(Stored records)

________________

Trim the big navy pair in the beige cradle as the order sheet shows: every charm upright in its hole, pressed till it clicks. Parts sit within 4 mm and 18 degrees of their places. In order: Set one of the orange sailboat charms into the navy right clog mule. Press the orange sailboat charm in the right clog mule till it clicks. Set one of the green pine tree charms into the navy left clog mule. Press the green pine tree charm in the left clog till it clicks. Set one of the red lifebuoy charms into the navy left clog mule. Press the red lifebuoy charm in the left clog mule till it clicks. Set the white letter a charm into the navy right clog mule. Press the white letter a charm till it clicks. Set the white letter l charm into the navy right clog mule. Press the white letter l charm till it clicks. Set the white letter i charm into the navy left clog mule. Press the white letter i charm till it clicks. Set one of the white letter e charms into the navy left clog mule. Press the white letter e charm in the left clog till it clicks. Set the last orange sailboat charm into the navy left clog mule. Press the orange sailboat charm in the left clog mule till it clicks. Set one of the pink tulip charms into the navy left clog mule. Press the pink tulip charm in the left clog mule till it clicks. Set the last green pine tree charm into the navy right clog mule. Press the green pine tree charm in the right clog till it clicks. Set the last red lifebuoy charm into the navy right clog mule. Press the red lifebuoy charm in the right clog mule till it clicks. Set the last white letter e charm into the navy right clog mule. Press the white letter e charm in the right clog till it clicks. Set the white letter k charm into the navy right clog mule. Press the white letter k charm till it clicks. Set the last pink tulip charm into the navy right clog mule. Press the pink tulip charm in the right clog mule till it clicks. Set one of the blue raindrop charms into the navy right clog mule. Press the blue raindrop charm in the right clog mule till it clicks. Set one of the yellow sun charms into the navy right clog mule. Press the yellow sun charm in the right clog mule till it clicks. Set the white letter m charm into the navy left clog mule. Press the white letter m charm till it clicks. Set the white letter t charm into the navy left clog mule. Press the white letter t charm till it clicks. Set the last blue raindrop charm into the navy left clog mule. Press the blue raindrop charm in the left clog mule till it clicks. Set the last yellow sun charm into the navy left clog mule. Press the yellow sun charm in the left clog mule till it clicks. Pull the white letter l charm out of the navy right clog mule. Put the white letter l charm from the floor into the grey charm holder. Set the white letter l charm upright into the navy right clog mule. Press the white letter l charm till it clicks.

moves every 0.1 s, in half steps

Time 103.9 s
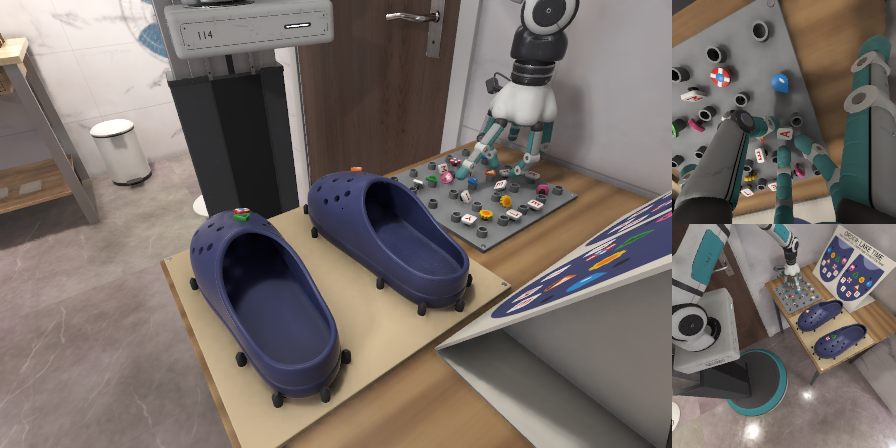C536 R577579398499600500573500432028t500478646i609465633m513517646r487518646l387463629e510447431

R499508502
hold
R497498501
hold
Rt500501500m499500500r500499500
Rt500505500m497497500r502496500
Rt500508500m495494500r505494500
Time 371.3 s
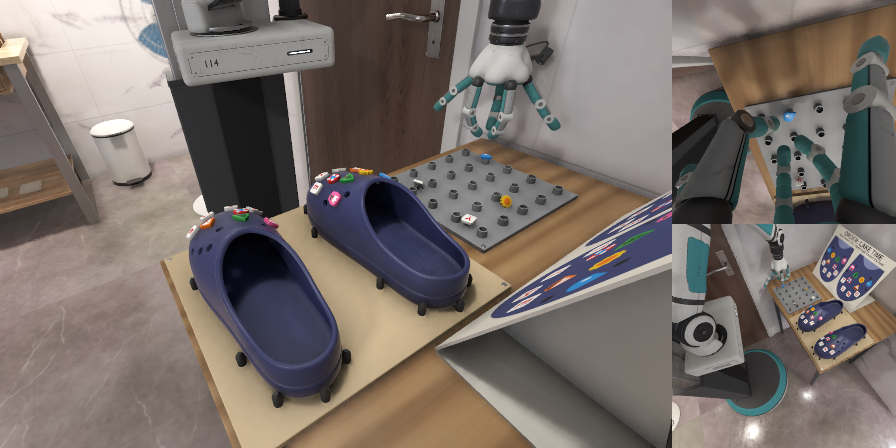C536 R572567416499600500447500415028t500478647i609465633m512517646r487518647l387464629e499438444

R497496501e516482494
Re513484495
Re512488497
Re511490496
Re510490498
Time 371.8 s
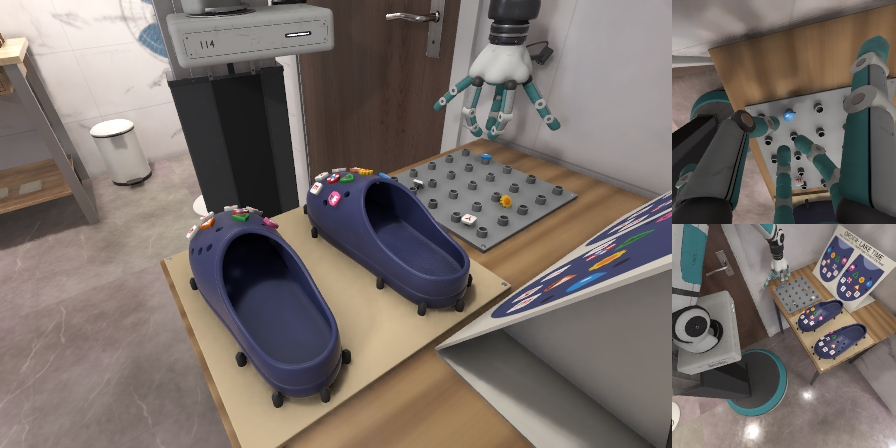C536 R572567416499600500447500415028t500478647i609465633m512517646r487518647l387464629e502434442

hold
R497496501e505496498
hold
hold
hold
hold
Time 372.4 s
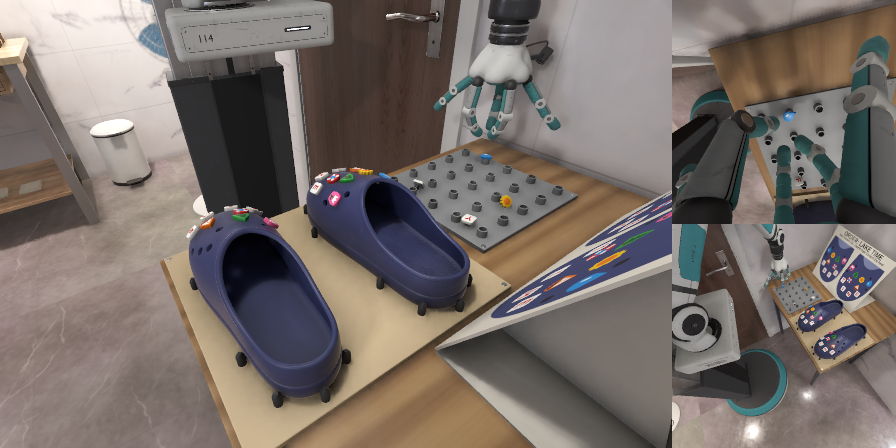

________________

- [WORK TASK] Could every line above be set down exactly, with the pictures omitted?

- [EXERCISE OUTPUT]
Trim the big navy pair in the beige cradle as the order sheet shows: every charm upright in its hole, pressed till it clicks. Parts sit within 4 mm and 18 degrees of their places. In order: Set one of the orange sailboat charms into the navy right clog mule. Press the orange sailboat charm in the right clog mule till it clicks. Set one of the green pine tree charms into the navy left clog mule. Press the green pine tree charm in the left clog till it clicks. Set one of the red lifebuoy charms into the navy left clog mule. Press the red lifebuoy charm in the left clog mule till it clicks. Set the white letter a charm into the navy right clog mule. Press the white letter a charm till it clicks. Set the white letter l charm into the navy right clog mule. Press the white letter l charm till it clicks. Set the white letter i charm into the navy left clog mule. Press the white letter i charm till it clicks. Set one of the white letter e charms into the navy left clog mule. Press the white letter e charm in the left clog till it clicks. Set the last orange sailboat charm into the navy left clog mule. Press the orange sailboat charm in the left clog mule till it clicks. Set one of the pink tulip charms into the navy left clog mule. Press the pink tulip charm in the left clog mule till it clicks. Set the last green pine tree charm into the navy right clog mule. Press the green pine tree charm in the right clog till it clicks. Set the last red lifebuoy charm into the navy right clog mule. Press the red lifebuoy charm in the right clog mule till it clicks. Set the last white letter e charm into the navy right clog mule. Press the white letter e charm in the right clog till it clicks. Set the white letter k charm into the navy right clog mule. Press the white letter k charm till it clicks. Set the last pink tulip charm into the navy right clog mule. Press the pink tulip charm in the right clog mule till it clicks. Set one of the blue raindrop charms into the navy right clog mule. Press the blue raindrop charm in the right clog mule till it clicks. Set one of the yellow sun charms into the navy right clog mule. Press the yellow sun charm in the right clog mule till it clicks. Set the white letter m charm into the navy left clog mule. Press the white letter m charm till it clicks. Set the white letter t charm into the navy left clog mule. Press the white letter t charm till it clicks. Set the last blue raindrop charm into the navy left clog mule. Press the blue raindrop charm in the left clog mule till it clicks. Set the last yellow sun charm into the navy left clog mule. Press the yellow sun charm in the left clog mule till it clicks. Pull the white letter l charm out of the navy right clog mule. Put the white letter l charm from the floor into the grey charm holder. Set the white letter l charm upright into the navy right clog mule. Press the white letter l charm till it clicks.

moves every 0.1 s, in half steps

Time 103.9 s
C536 R577579398499600500573500432028t500478646i609465633m513517646r487518646l387463629e510447431

R499508502
hold
R497498501
hold
Rt500501500m499500500r500499500
Rt500505500m497497500r502496500
Rt500508500m495494500r505494500
Time 371.3 s
C536 R572567416499600500447500415028t500478647i609465633m512517646r487518647l387464629e499438444

R497496501e516482494
Re513484495
Re512488497
Re511490496
Re510490498
Time 371.8 s
C536 R572567416499600500447500415028t500478647i609465633m512517646r487518647l387464629e502434442

hold
R497496501e505496498
hold
hold
hold
hold
Time 372.4 s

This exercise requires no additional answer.